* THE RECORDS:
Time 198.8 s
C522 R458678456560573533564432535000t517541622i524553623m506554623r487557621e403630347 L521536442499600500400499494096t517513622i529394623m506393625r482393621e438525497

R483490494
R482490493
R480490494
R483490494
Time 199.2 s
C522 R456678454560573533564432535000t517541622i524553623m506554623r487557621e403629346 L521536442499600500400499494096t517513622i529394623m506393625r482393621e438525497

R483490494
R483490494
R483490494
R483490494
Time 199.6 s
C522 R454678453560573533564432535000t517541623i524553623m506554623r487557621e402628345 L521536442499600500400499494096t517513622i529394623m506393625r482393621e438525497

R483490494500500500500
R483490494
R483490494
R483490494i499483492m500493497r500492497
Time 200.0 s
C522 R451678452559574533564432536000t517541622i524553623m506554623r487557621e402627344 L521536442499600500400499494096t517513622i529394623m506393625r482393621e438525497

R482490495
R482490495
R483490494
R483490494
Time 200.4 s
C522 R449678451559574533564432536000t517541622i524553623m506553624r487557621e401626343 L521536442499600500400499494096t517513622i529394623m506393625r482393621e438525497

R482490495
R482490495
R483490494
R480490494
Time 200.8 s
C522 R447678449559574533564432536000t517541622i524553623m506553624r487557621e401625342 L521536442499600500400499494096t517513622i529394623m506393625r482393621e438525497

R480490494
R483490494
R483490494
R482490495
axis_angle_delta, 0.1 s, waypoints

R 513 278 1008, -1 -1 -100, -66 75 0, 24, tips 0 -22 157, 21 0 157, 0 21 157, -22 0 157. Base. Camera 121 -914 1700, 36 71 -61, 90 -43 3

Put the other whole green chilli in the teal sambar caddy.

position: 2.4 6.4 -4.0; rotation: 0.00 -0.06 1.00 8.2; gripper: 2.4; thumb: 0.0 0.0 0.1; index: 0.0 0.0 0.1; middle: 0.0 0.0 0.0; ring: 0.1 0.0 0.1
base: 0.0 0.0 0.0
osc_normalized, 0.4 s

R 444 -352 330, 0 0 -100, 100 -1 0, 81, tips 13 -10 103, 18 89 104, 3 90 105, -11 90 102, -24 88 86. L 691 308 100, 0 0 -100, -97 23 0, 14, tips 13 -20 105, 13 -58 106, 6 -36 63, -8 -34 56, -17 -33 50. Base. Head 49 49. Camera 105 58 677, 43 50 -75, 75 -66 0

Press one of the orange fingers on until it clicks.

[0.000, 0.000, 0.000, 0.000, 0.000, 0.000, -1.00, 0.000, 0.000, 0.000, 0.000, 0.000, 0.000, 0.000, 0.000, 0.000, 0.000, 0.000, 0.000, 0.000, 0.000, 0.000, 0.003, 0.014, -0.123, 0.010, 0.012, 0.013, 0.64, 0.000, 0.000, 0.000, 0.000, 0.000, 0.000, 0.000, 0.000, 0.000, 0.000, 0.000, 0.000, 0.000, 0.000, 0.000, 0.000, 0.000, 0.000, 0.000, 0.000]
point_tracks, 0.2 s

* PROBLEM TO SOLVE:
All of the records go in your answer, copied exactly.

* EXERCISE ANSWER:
Time 198.8 s
C522 R458678456560573533564432535000t517541622i524553623m506554623r487557621e403630347 L521536442499600500400499494096t517513622i529394623m506393625r482393621e438525497

R483490494
R482490493
R480490494
R483490494
Time 199.2 s
C522 R456678454560573533564432535000t517541622i524553623m506554623r487557621e403629346 L521536442499600500400499494096t517513622i529394623m506393625r482393621e438525497

R483490494
R483490494
R483490494
R483490494
Time 199.6 s
C522 R454678453560573533564432535000t517541623i524553623m506554623r487557621e402628345 L521536442499600500400499494096t517513622i529394623m506393625r482393621e438525497

R483490494500500500500
R483490494
R483490494
R483490494i499483492m500493497r500492497
Time 200.0 s
C522 R451678452559574533564432536000t517541622i524553623m506554623r487557621e402627344 L521536442499600500400499494096t517513622i529394623m506393625r482393621e438525497

R482490495
R482490495
R483490494
R483490494
Time 200.4 s
C522 R449678451559574533564432536000t517541622i524553623m506553624r487557621e401626343 L521536442499600500400499494096t517513622i529394623m506393625r482393621e438525497

R482490495
R482490495
R483490494
R480490494
Time 200.8 s
C522 R447678449559574533564432536000t517541622i524553623m506553624r487557621e401625342 L521536442499600500400499494096t517513622i529394623m506393625r482393621e438525497

R480490494
R483490494
R483490494
R482490495
axis_angle_delta, 0.1 s, waypoints

R 513 278 1008, -1 -1 -100, -66 75 0, 24, tips 0 -22 157, 21 0 157, 0 21 157, -22 0 157. Base. Camera 121 -914 1700, 36 71 -61, 90 -43 3

Put the other whole green chilli in the teal sambar caddy.

position: 2.4 6.4 -4.0; rotation: 0.00 -0.06 1.00 8.2; gripper: 2.4; thumb: 0.0 0.0 0.1; index: 0.0 0.0 0.1; middle: 0.0 0.0 0.0; ring: 0.1 0.0 0.1
base: 0.0 0.0 0.0
osc_normalized, 0.4 s

R 444 -352 330, 0 0 -100, 100 -1 0, 81, tips 13 -10 103, 18 89 104, 3 90 105, -11 90 102, -24 88 86. L 691 308 100, 0 0 -100, -97 23 0, 14, tips 13 -20 105, 13 -58 106, 6 -36 63, -8 -34 56, -17 -33 50. Base. Head 49 49. Camera 105 58 677, 43 50 -75, 75 -66 0

Press one of the orange fingers on until it clicks.

[0.000, 0.000, 0.000, 0.000, 0.000, 0.000, -1.00, 0.000, 0.000, 0.000, 0.000, 0.000, 0.000, 0.000, 0.000, 0.000, 0.000, 0.000, 0.000, 0.000, 0.000, 0.000, 0.003, 0.014, -0.123, 0.010, 0.012, 0.013, 0.64, 0.000, 0.000, 0.000, 0.000, 0.000, 0.000, 0.000, 0.000, 0.000, 0.000, 0.000, 0.000, 0.000, 0.000, 0.000, 0.000, 0.000, 0.000, 0.000, 0.000]
point_tracks, 0.2 s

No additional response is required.